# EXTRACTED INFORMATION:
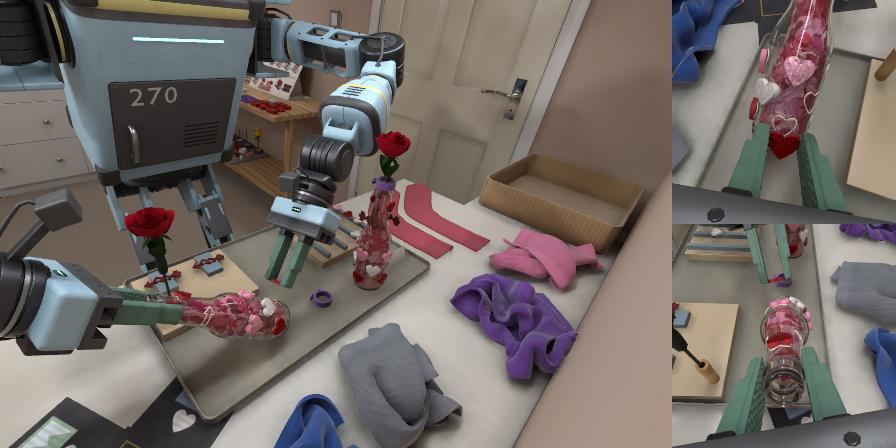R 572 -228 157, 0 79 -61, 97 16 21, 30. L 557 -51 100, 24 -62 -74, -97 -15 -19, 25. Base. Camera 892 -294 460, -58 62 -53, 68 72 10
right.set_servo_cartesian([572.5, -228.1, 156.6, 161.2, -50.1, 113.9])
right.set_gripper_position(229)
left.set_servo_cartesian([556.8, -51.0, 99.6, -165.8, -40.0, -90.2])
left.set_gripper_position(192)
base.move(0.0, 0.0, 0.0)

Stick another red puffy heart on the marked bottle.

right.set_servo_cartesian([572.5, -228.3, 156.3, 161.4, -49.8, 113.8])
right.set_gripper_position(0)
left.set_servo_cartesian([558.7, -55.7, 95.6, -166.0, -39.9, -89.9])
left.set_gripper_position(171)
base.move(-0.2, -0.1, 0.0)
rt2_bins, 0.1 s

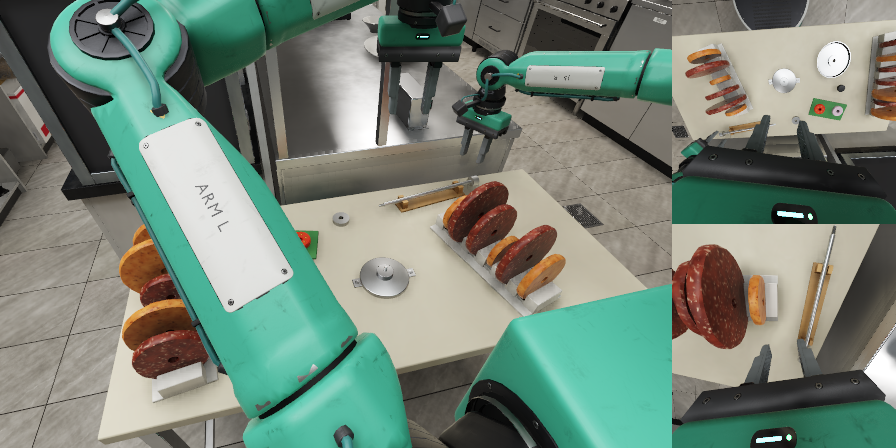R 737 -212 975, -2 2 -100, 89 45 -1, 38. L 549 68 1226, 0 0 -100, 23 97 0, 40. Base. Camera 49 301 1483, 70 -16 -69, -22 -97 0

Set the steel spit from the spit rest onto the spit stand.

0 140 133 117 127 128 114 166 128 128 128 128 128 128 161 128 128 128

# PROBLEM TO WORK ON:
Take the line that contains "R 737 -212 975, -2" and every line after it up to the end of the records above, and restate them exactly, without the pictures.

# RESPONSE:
R 737 -212 975, -2 2 -100, 89 45 -1, 38. L 549 68 1226, 0 0 -100, 23 97 0, 40. Base. Camera 49 301 1483, 70 -16 -69, -22 -97 0

Set the steel spit from the spit rest onto the spit stand.

0 140 133 117 127 128 114 166 128 128 128 128 128 128 161 128 128 128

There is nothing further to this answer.